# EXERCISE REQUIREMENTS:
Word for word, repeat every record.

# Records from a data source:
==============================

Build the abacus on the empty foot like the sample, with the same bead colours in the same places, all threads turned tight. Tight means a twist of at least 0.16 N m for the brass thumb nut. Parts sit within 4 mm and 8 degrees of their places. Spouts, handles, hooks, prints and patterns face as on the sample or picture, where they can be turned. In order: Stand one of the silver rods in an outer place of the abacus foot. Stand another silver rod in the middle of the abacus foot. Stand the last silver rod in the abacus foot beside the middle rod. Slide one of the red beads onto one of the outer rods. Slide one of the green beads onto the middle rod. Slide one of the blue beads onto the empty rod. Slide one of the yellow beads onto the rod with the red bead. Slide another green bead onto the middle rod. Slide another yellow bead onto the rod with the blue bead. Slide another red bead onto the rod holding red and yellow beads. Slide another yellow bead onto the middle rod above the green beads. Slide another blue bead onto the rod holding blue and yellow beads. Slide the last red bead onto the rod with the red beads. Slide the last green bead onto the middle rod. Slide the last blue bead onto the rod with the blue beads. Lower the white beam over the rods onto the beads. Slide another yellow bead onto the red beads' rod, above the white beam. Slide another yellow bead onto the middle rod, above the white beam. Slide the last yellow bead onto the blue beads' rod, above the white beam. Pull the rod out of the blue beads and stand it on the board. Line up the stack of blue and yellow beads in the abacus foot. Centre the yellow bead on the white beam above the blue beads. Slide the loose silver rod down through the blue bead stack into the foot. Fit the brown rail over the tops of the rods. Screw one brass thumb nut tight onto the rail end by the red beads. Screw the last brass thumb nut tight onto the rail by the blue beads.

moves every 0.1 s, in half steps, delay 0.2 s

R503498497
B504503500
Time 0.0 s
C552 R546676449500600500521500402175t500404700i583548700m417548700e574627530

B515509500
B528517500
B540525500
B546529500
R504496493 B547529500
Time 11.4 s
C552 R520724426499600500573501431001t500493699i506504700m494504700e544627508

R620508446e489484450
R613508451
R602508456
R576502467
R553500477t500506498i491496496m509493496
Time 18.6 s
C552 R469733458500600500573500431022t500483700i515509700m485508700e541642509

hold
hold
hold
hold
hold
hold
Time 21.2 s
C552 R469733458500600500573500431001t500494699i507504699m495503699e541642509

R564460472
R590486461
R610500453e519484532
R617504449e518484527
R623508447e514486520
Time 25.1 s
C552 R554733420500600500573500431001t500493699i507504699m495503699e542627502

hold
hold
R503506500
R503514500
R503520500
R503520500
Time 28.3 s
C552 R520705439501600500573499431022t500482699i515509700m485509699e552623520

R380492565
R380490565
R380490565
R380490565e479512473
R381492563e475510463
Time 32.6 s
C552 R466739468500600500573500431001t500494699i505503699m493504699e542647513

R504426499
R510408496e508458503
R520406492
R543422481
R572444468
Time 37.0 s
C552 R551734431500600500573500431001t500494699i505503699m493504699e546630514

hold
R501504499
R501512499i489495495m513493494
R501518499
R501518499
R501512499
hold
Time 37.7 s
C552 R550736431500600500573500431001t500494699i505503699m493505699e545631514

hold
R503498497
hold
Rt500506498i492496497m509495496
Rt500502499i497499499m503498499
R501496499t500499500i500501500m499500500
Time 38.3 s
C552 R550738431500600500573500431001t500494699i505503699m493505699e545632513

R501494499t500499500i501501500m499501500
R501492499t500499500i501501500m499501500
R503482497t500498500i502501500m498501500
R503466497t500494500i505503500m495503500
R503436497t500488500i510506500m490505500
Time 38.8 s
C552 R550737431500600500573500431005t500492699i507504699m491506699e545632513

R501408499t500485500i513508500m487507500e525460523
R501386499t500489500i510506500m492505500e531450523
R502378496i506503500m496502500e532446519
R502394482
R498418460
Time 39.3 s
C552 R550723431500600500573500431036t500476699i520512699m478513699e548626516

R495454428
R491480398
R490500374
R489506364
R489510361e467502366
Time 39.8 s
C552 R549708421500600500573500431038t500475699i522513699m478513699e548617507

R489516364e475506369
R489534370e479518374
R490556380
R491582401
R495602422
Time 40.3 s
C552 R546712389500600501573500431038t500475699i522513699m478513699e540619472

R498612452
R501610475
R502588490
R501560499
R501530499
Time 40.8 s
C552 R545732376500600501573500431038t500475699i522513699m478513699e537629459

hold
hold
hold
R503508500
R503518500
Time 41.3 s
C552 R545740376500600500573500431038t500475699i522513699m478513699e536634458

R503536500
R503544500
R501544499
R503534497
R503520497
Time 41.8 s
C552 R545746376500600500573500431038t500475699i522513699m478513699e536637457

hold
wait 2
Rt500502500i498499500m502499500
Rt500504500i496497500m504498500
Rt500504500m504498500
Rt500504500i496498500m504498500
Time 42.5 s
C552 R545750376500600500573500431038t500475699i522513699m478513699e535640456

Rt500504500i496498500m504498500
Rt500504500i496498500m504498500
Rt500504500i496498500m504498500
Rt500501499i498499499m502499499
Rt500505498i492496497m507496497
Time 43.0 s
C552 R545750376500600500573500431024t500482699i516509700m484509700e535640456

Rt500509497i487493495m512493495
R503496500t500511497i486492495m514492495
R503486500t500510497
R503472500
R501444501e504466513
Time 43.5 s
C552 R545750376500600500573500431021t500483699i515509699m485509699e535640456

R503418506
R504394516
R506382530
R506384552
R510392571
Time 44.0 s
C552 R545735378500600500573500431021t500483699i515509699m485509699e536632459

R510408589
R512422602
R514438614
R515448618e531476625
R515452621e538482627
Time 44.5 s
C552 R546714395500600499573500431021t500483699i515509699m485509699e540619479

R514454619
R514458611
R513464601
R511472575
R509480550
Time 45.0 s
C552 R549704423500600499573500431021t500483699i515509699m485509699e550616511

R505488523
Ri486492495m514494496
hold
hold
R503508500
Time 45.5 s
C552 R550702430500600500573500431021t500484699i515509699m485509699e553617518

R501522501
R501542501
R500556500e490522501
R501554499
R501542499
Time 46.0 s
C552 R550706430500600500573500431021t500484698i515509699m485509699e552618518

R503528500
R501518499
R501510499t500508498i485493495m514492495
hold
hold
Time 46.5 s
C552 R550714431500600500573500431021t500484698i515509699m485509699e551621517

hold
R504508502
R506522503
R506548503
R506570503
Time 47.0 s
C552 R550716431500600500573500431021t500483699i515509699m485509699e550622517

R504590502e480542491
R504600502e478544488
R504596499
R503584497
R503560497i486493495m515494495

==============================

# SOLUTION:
Build the abacus on the empty foot like the sample, with the same bead colours in the same places, all threads turned tight. Tight means a twist of at least 0.16 N m for the brass thumb nut. Parts sit within 4 mm and 8 degrees of their places. Spouts, handles, hooks, prints and patterns face as on the sample or picture, where they can be turned. In order: Stand one of the silver rods in an outer place of the abacus foot. Stand another silver rod in the middle of the abacus foot. Stand the last silver rod in the abacus foot beside the middle rod. Slide one of the red beads onto one of the outer rods. Slide one of the green beads onto the middle rod. Slide one of the blue beads onto the empty rod. Slide one of the yellow beads onto the rod with the red bead. Slide another green bead onto the middle rod. Slide another yellow bead onto the rod with the blue bead. Slide another red bead onto the rod holding red and yellow beads. Slide another yellow bead onto the middle rod above the green beads. Slide another blue bead onto the rod holding blue and yellow beads. Slide the last red bead onto the rod with the red beads. Slide the last green bead onto the middle rod. Slide the last blue bead onto the rod with the blue beads. Lower the white beam over the rods onto the beads. Slide another yellow bead onto the red beads' rod, above the white beam. Slide another yellow bead onto the middle rod, above the white beam. Slide the last yellow bead onto the blue beads' rod, above the white beam. Pull the rod out of the blue beads and stand it on the board. Line up the stack of blue and yellow beads in the abacus foot. Centre the yellow bead on the white beam above the blue beads. Slide the loose silver rod down through the blue bead stack into the foot. Fit the brown rail over the tops of the rods. Screw one brass thumb nut tight onto the rail end by the red beads. Screw the last brass thumb nut tight onto the rail by the blue beads.

moves every 0.1 s, in half steps, delay 0.2 s

R503498497
B504503500
Time 0.0 s
C552 R546676449500600500521500402175t500404700i583548700m417548700e574627530

B515509500
B528517500
B540525500
B546529500
R504496493 B547529500
Time 11.4 s
C552 R520724426499600500573501431001t500493699i506504700m494504700e544627508

R620508446e489484450
R613508451
R602508456
R576502467
R553500477t500506498i491496496m509493496
Time 18.6 s
C552 R469733458500600500573500431022t500483700i515509700m485508700e541642509

hold
hold
hold
hold
hold
hold
Time 21.2 s
C552 R469733458500600500573500431001t500494699i507504699m495503699e541642509

R564460472
R590486461
R610500453e519484532
R617504449e518484527
R623508447e514486520
Time 25.1 s
C552 R554733420500600500573500431001t500493699i507504699m495503699e542627502

hold
hold
R503506500
R503514500
R503520500
R503520500
Time 28.3 s
C552 R520705439501600500573499431022t500482699i515509700m485509699e552623520

R380492565
R380490565
R380490565
R380490565e479512473
R381492563e475510463
Time 32.6 s
C552 R466739468500600500573500431001t500494699i505503699m493504699e542647513

R504426499
R510408496e508458503
R520406492
R543422481
R572444468
Time 37.0 s
C552 R551734431500600500573500431001t500494699i505503699m493504699e546630514

hold
R501504499
R501512499i489495495m513493494
R501518499
R501518499
R501512499
hold
Time 37.7 s
C552 R550736431500600500573500431001t500494699i505503699m493505699e545631514

hold
R503498497
hold
Rt500506498i492496497m509495496
Rt500502499i497499499m503498499
R501496499t500499500i500501500m499500500
Time 38.3 s
C552 R550738431500600500573500431001t500494699i505503699m493505699e545632513

R501494499t500499500i501501500m499501500
R501492499t500499500i501501500m499501500
R503482497t500498500i502501500m498501500
R503466497t500494500i505503500m495503500
R503436497t500488500i510506500m490505500
Time 38.8 s
C552 R550737431500600500573500431005t500492699i507504699m491506699e545632513

R501408499t500485500i513508500m487507500e525460523
R501386499t500489500i510506500m492505500e531450523
R502378496i506503500m496502500e532446519
R502394482
R498418460
Time 39.3 s
C552 R550723431500600500573500431036t500476699i520512699m478513699e548626516

R495454428
R491480398
R490500374
R489506364
R489510361e467502366
Time 39.8 s
C552 R549708421500600500573500431038t500475699i522513699m478513699e548617507

R489516364e475506369
R489534370e479518374
R490556380
R491582401
R495602422
Time 40.3 s
C552 R546712389500600501573500431038t500475699i522513699m478513699e540619472

R498612452
R501610475
R502588490
R501560499
R501530499
Time 40.8 s
C552 R545732376500600501573500431038t500475699i522513699m478513699e537629459

hold
hold
hold
R503508500
R503518500
Time 41.3 s
C552 R545740376500600500573500431038t500475699i522513699m478513699e536634458

R503536500
R503544500
R501544499
R503534497
R503520497
Time 41.8 s
C552 R545746376500600500573500431038t500475699i522513699m478513699e536637457

hold
wait 2
Rt500502500i498499500m502499500
Rt500504500i496497500m504498500
Rt500504500m504498500
Rt500504500i496498500m504498500
Time 42.5 s
C552 R545750376500600500573500431038t500475699i522513699m478513699e535640456

Rt500504500i496498500m504498500
Rt500504500i496498500m504498500
Rt500504500i496498500m504498500
Rt500501499i498499499m502499499
Rt500505498i492496497m507496497
Time 43.0 s
C552 R545750376500600500573500431024t500482699i516509700m484509700e535640456

Rt500509497i487493495m512493495
R503496500t500511497i486492495m514492495
R503486500t500510497
R503472500
R501444501e504466513
Time 43.5 s
C552 R545750376500600500573500431021t500483699i515509699m485509699e535640456

R503418506
R504394516
R506382530
R506384552
R510392571
Time 44.0 s
C552 R545735378500600500573500431021t500483699i515509699m485509699e536632459

R510408589
R512422602
R514438614
R515448618e531476625
R515452621e538482627
Time 44.5 s
C552 R546714395500600499573500431021t500483699i515509699m485509699e540619479

R514454619
R514458611
R513464601
R511472575
R509480550
Time 45.0 s
C552 R549704423500600499573500431021t500483699i515509699m485509699e550616511

R505488523
Ri486492495m514494496
hold
hold
R503508500
Time 45.5 s
C552 R550702430500600500573500431021t500484699i515509699m485509699e553617518

R501522501
R501542501
R500556500e490522501
R501554499
R501542499
Time 46.0 s
C552 R550706430500600500573500431021t500484698i515509699m485509699e552618518

R503528500
R501518499
R501510499t500508498i485493495m514492495
hold
hold
Time 46.5 s
C552 R550714431500600500573500431021t500484698i515509699m485509699e551621517

hold
R504508502
R506522503
R506548503
R506570503
Time 47.0 s
C552 R550716431500600500573500431021t500483699i515509699m485509699e550622517

R504590502e480542491
R504600502e478544488
R504596499
R503584497
R503560497i486493495m515494495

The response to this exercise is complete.